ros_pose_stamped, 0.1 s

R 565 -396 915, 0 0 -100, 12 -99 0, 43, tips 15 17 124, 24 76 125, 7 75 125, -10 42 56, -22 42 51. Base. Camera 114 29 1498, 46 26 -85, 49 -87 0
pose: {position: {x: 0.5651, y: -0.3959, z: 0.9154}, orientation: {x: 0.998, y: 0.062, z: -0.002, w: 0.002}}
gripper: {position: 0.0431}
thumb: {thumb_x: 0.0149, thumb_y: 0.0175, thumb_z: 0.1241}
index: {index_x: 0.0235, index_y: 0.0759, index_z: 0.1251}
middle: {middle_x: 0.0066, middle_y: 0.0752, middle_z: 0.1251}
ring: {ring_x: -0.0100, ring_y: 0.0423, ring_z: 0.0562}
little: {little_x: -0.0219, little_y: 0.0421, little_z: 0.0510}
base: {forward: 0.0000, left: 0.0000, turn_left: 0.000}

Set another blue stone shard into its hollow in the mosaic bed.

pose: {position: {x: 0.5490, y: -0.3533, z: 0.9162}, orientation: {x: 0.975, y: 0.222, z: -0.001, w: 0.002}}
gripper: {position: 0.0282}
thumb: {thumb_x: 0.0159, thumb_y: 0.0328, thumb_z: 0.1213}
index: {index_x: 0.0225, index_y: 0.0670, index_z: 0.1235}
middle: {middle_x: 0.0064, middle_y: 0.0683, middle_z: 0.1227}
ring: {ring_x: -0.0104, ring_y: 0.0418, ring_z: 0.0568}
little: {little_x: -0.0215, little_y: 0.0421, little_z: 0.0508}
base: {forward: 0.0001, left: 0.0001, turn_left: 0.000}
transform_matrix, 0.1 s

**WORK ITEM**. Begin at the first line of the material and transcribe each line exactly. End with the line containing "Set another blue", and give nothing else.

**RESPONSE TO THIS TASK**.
ros_pose_stamped, 0.1 s

R 565 -396 915, 0 0 -100, 12 -99 0, 43, tips 15 17 124, 24 76 125, 7 75 125, -10 42 56, -22 42 51. Base. Camera 114 29 1498, 46 26 -85, 49 -87 0
pose: {position: {x: 0.5651, y: -0.3959, z: 0.9154}, orientation: {x: 0.998, y: 0.062, z: -0.002, w: 0.002}}
gripper: {position: 0.0431}
thumb: {thumb_x: 0.0149, thumb_y: 0.0175, thumb_z: 0.1241}
index: {index_x: 0.0235, index_y: 0.0759, index_z: 0.1251}
middle: {middle_x: 0.0066, middle_y: 0.0752, middle_z: 0.1251}
ring: {ring_x: -0.0100, ring_y: 0.0423, ring_z: 0.0562}
little: {little_x: -0.0219, little_y: 0.0421, little_z: 0.0510}
base: {forward: 0.0000, left: 0.0000, turn_left: 0.000}

Set another blue stone shard into its hollow in the mosaic bed.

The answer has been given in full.